The consensus when I asked this question on Twitter was that Tripathi deserved to be publicly shamed and his identity revealed because he had caused panic during a critical moment, when people were already afraid for their lives and their safety:
Does the punishment fit the alleged crime?
That would seem to qualify as shouting fire, but is Twitter really a crowded theater? And did the few tweets that Tripathi posted really cause panic? For someone whose family members were in the Coney Island Hospital, perhaps — but how many people who fit that criteria would have even seen his tweets? Another complicating factor is the role of Twitter itself: if it is already monitoring and blocking tweets for the German government and others, what responsibility does it bear for transmitting fake news that may be causing public panic? And what duty do other users who retweeted it have?

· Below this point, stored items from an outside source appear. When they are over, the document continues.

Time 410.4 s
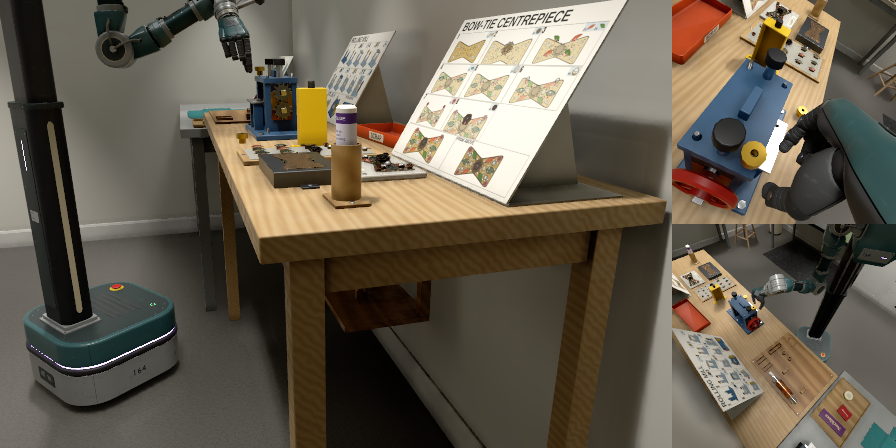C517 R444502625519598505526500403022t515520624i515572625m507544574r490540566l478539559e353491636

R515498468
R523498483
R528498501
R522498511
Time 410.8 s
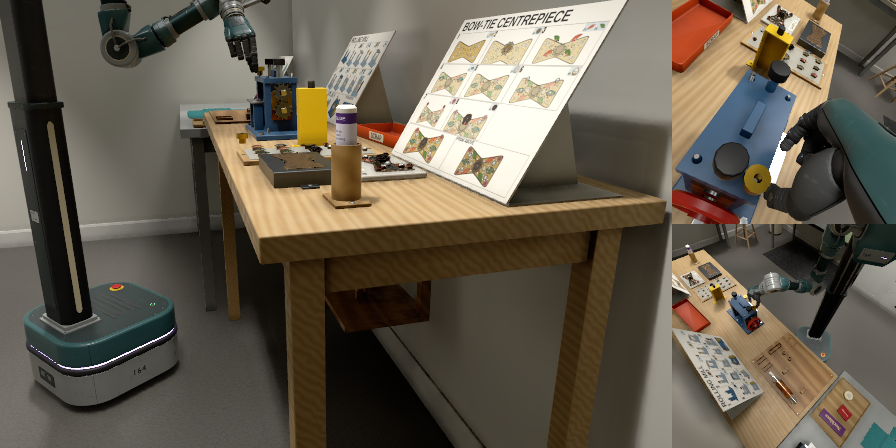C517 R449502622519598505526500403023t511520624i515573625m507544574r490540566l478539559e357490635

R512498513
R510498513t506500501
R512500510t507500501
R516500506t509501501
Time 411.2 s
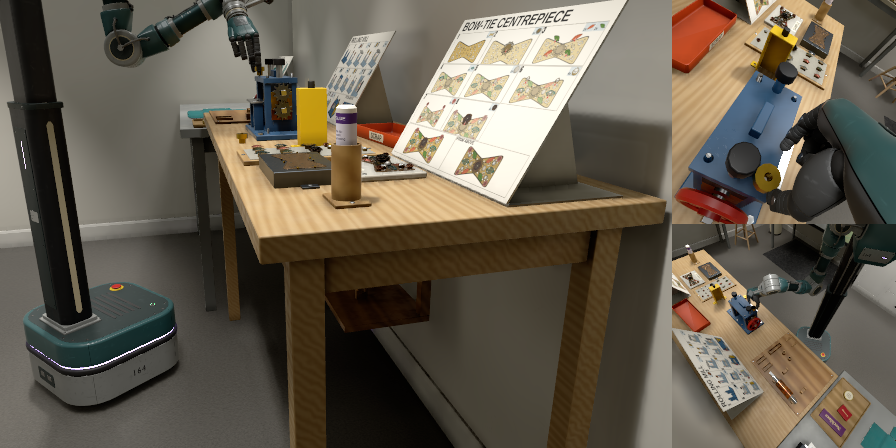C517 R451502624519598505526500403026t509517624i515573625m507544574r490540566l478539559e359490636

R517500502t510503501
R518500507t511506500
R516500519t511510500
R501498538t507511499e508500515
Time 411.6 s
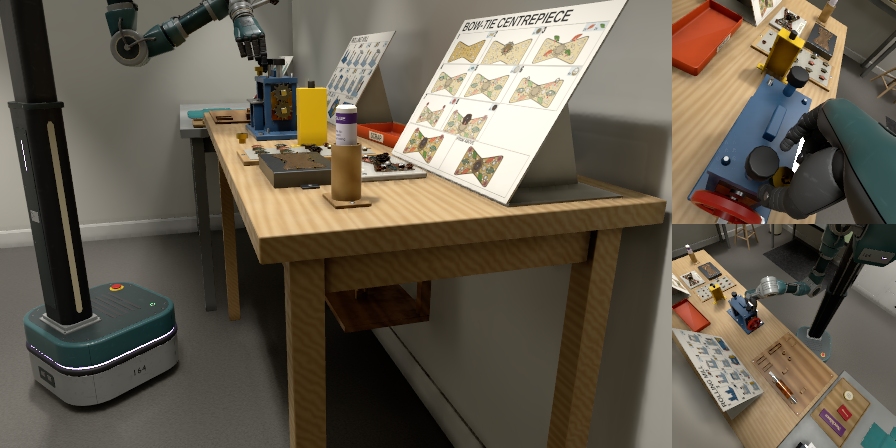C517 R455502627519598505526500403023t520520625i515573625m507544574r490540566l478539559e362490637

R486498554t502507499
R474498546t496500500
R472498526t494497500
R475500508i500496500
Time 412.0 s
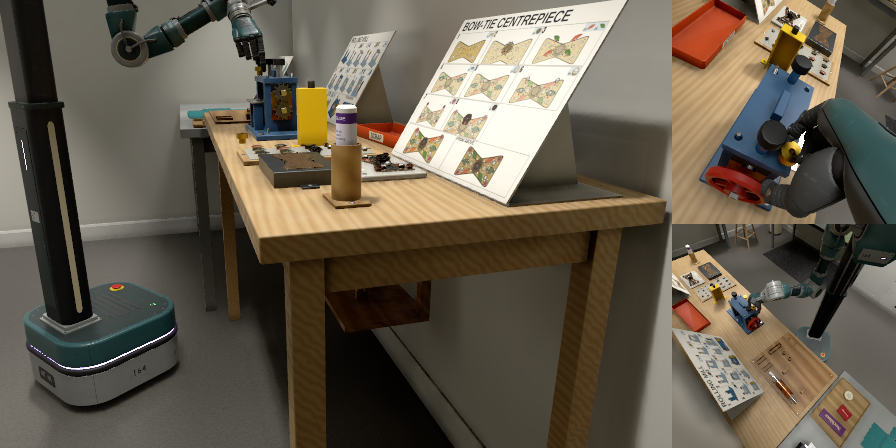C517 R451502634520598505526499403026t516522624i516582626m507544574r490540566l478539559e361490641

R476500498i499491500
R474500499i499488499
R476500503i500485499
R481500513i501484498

Sociologist Danah Boyd wrote recently about the unmasking of the Reddit troll known as Violentacrez for his behavior on the site, which consisted of posting and encouraging others to post photos of young women — and in some cases children — without their consent. As she describes in her piece, there are a host of questions raised by this phenomenon: Who decides whether someone should be publicly shamed or not? How do we respond when that impulse becomes a lynch mob, or identifies the wrong person, as happened with the alleged tormentor of bullying victim Amanda Todd?
“More often than not, those who use these tools do so when they feel they’re on the right side of justice. They’re either shining a spotlight to make a point or to shame someone into what they perceive to be socially acceptable behavior. But each act of outing has consequences for the people being outed, even if we do not like them or what they’ve done.”
The most popular response in the case of Tripathi is that he deserves everything he gets because he was “being a dick,” as more than one person described it. But does that still hold if he loses his job, or his family (assuming he has one) or is charged with a crime and becomes unemployable? What if he becomes depressed and jumps off a bridge? Pursuing and “doxxing” (i.e. forcibly revealing someone’s real identity) could be seen as a form of harassment and bullying itself — so when is that equivalent to or worse than the alleged offence that the anonymous person committed?
As Boyd points out, the more we become a networked society and live a large chunk of our lives online, the more we will run into these kinds of dilemmas. Each one becomes a kind of slippery-slope problem, where drawing the line between appropriate and inappropriate behavior becomes harder, and the risk of lynch-mob type activity becomes greater. And in some cases, the penalty could turn out to be severe.